The worth produced by the firm is \(v\left( N\right) =c\cdot s^{m}.\) Applying the \({\text {wH}}^{{\text {My}}}\) value, we have in a first step for the Myerson payoffs:

$$\begin{aligned} {\text {My}}_{i}\left( N,v,L_{S}\right) =c,\text { }i\in L_{M}\text { and }{\text {My}}_{j}\left( N,v,L_{S}\right) =0,\text { }j\in N\backslash L_{M}. \end{aligned}$$

(10)

Based on these payoffs, the following \({\text {wH}} ^{{\text {My}}}\) payoffs occur:

$$\begin{aligned} {\text {wH}}_{i}^{{\text {My}}}\left( N,v,S,w\right)=\left( 1-w_{i}\right) \cdot c,\\\text { }i\in L_{M} {\text {wH}}_{i_{0}}^{{\text {My}}}\left( N,v,S,w\right)=s^{m}\cdot w^{m}\cdot c. \end{aligned}$$

(11)

Since the production function p is linear in \(\left| L_{M}\right|\), the coordination by \(i_{0}\) does not generate marginal contributions. From this, we deduce our first result regarding the size of the firm:⁴

Theorem 3

In a firm with a linear production function p and an allocation of the worth using the \({\text {wH}}^{{\text {My}}}\) value, there is no optimal size from the point of view of \(i_{0}\).
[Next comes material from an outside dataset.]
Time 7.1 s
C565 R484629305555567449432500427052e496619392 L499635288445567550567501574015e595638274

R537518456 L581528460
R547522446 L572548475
The proof is given in “Appendix 2”. Hence, there is no optimal size of the firm. If \(s\cdot w>1, i_{0}\) could increase the payoff by adding an additional level to the firm. Hence, without more detailed modelling, the constellation of s, w and c provides only an initial indication of whether the firm exists or not. A short example illustrates this:

Example 4

The firm of Example 2 is the starting point and called firm A. In addition, the production function for the workers is given by \(p_{A} (K)=2\cdot \left| K\right| , K\subseteq L_{M}\). For the payoffs, we have \({\text {My}}_{1}\left( N_{A},v_{A},L_{S_{A}}\right) =0, {\text {My}}_{2}\left( N_{A},v_{A},L_{S_{A}}\right) ={\text {My}}_{3}\left( N_{A},v_{A},L_{S_{A}}\right) =2\) and \({\text {wH}}_{i}^{{\text {My}}}\left( N_{A},v_{A},S_{A},w_{A}\right) =\frac{4}{3}\ \forall i\in N\). With respect to Theorem 3, we have case \(s\cdot w<1.\) Adding a new level gives a firm B with \(N_{B}=\left\{ 1,\ldots ,7\right\} , S_{B}\left( j\right) =\varnothing \)with \(j\in \left\{ 4,5,6,7\right\} , S_{B}\left( 2\right) =\left\{ 4,5\right\} , S_{B}\left( 3\right) =\left\{ 6,7\right\}\), \(S_{B}\left( 1\right) =\left\{ 2,3\right\}\) and \(w_{B}=\frac{1}{3}~\forall ~i\in N\backslash \left\{ 1\right\}\); see Fig. 1. The Myerson payoffs for the players in the last level are unchanged. For \({\text {wH}}^{{\text {My}}}\) payoffs, we obtain \({\text {wH}}_{i}^{{\text {My}}}\left( N_{B},v_{B} ,S_{B},w_{B}\right) =\frac{4}{3} \forall i\in L_{M}, {\text {wH}} _{j}^{{\text {My}}}\left( N_{B},v_{B},S_{B},w_{B}\right) =\frac{8}{9} \forall j\in L_{M-1}\) and \({\text {wH}}_{i_{0} }^{{\text {My}}}\left( N_{B},v_{B},S_{B},w_{B}\right) =\frac{8}{9};\) the payoff for \(i_{0}\) has been reduced.

Fig. 1

Example: Firm B

In the next step, we assume a production function on the set of workers \(L_{M}\) with \(p(K)=\left| K\right| ^{\gamma },\) \(K\subseteq L_{M}\) with \(\gamma >0.\) If \(\gamma >1\), coordinating the workers generates an additional worth. The exponent \(\gamma\) could be interpreted as technology of the firm. A higher \(\gamma\) means higher productivity by the workers. Applying the \({\text {wH}}^{{\text {My}}}\) value results in an optimization process. In a general analysis we get:

Theorem 5

In a firm with a production function p with \(0<\gamma \le 1\) and an allocation of the worth using the \({\text {wH}} ^{{\text {My}}}\) value there is an optimal size of the firm, i.e., there is a \({\widehat{m}}\) with \({\text {wH}}_{i_{0} }^{{\text {My}}}\left( {\widehat{N}},v,S,w\right) \ge {\text {wH}} _{i_{0}}^{{\text {My}}}\left( {\overline{N}},v,S,w\right)\) with \(\left| {\widehat{N}}\right| = {\textstyle \sum \nolimits _{k=0}^{{\widehat{m}}}} s^{k}\) and \(\left| {\overline{N}}\right| = {\textstyle \sum \nolimits _{k=0}^{{\overline{m}}+1}} s^{k}\).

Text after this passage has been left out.